I looked down at my new car, the scent of my aftershave and the handsome reflection in the side mirror.

The suit made me look like those suit thugs and cool martial arts actors from the movies when I was a kid...

Back before Dad died and left us...

[So you finally stopped lying to yourself, saying he left you, abandoned you?]

'...'

'As a kid, it felt that way, he was there, and we were happy, even if they weren't my true mother and sister...'

Thankfully I could somehow avoid letting tears run down my cheeks, always feeling annoyed and angry at my father, but it wasn't his fault—he didn't choose to die...

And the debts were from his cancer bills...

Seeing him as some monster...

It was only me...

'It was to justify my immature and lazy attitude wanting someone to blame, be it dad, Aki's college money... Mother's job...'

[Do not blame yourself—nobody is perfect. Even a goddess like me, fufu.]

'Well, you needed to get plastic surgery...'

[Hmph!]

The fairy flicked me, but it didn't hurt because I scooped her tiny hand into mine, stroking the delicate skin and looking into her beautiful eyes.

"Then I'll give being normal a try."

[Normal is no good!]

She crossed her arms in an "X" fashion, pouted, and then spoke with a mumbled voice while curling her silky blonde hair.

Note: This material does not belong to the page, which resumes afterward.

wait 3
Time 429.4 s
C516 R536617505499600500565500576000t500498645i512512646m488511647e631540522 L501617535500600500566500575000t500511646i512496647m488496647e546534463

[Do you truly believe it a coincidence you found the dungeon, we met and I....]

'Hmmm?'

[Nevermind...]

[Have more faith—it's okay to have hope... to wish for a better tomorrow.]

[I will guide you!]

'...'

[Now, let's meet your sister]

Snap!

Her finger's snapped, and like magic, I heard the sound of countless panes of glass shattering.

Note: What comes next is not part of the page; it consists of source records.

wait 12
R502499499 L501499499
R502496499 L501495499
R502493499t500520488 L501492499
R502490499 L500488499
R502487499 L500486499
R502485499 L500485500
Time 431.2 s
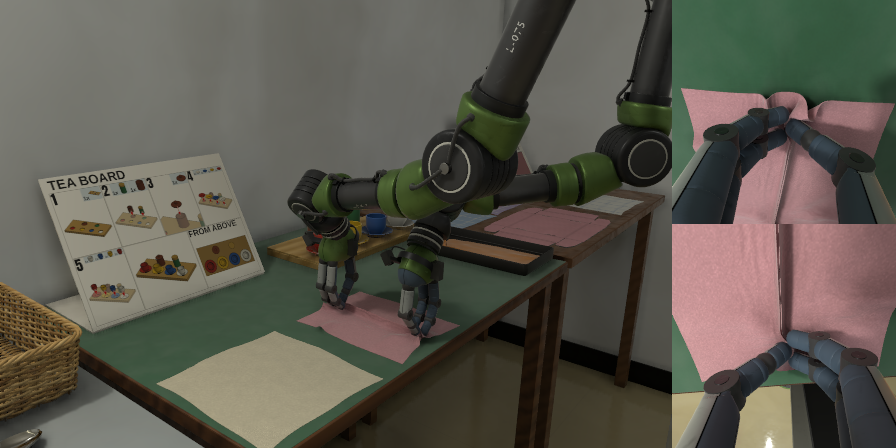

[Do not hide your darkness or incompetence—embrace it and seek to conquer those weaknesses with your actions.]

'Wise fairy of the lake, was it this axe you dropped? Or this one?'

[Shut up! Little bastard, smile like that more often, and it wouldn't just be me falling for you]

The fairy vanished into the drawer where my snacks were stored for later and started eating them, now sitting in the passenger seat with a loud crunching sound...

'Goddess, please... don't get crumbs on my seats!'

[Mmmm~ so delectable! Rai, get me more of these... cheesy poofs!]